Одновременно с этим Проханов стал уничтожать всю свою живность и продавать нажитое.
Сбывать скотину со двора ему помогал сосед Делигов. Они хорошо понимали друг друга, и Проханов разговаривал с ним без обиняков.
— Хочешь останься живым, когда наши возвратятся? — спросил его однажды Проханов.
— А почему я должен умереть? — скривил губы сосед.

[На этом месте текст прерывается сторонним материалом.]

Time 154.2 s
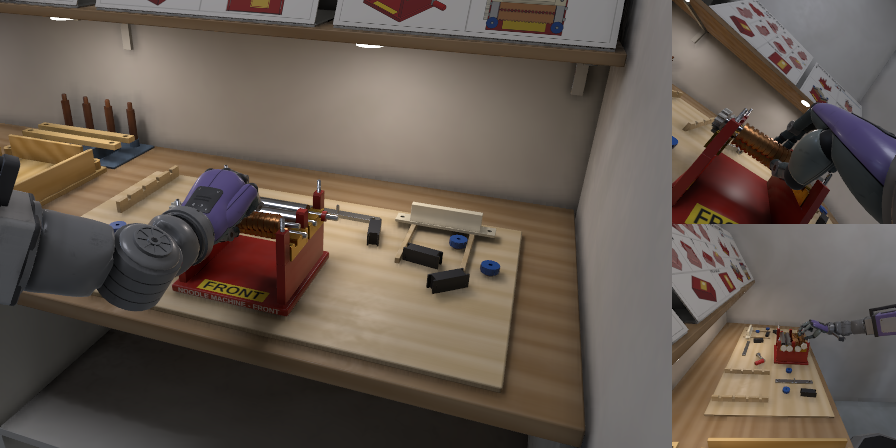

— Потому, что ты дезертир. Рана у тебя была пустяшная. Ты удрал с советского фронта и остался в тылу добровольно. Но об этом знаю только я.
Делигов побледнел.
— Откуда?
— Не имеет значения, — сурово оборвал его Проханов. — Слушай меня внимательно. Если ты не дурак, надо сегодня же ночью пробраться к партизанам и передать им записку Записка от меня
От вас? — изумился Делигов.
— Не ори ты бога ради. Именно от меня. Но прежде чем дать тебе поручение, запомни одно. У меня достаточно сил, чтобы раздавить тебя как последнего червяка, если вздумаешь продать. Понял?
— П-понял…
— Согласен идти в лес?
— А если нет?
— Пойдешь. У тебя нет другого выхода. Жизнь всё-таки дорогая штука.
— А куда идти?
— Я расскажу. Записка будет содержать три слова: Сухая Хотынь и цифру. В случае чего — проглоти бумажку или вообще… Запомни, и все. Понял?
— Ладно.
— Хотя на словах объясни. Расположение их лагеря немцам стало известно недавно от какого-то провокатора. Пусть его ищут в отряде. Операция по окружению отряда назначена ровно через неделю. Пусть предпримут все необходимое. Все эго постарайся передать лично Федосякину и непременно скажи; от кого сведения. Ясно?
Чего ж не понимать…
— И еще совет. Останься в отряде, если хочешь безбедно дожить свою жизнь.
— А если-убьют?
— Кто? Ох и дурак же ты! Они тебя примут как лучшего друга.
— А я слышал, расстреливают всех, кто был под немцами.
— Я знаю побольше твоего. Отправляйся ночью. Вот тебе на всякий случай, — Проханов протянул Делигову парабеллум. — Бери, бери. Благодарить потом будешь…
Сосед схватил пистолет и спрятал его за пазухой.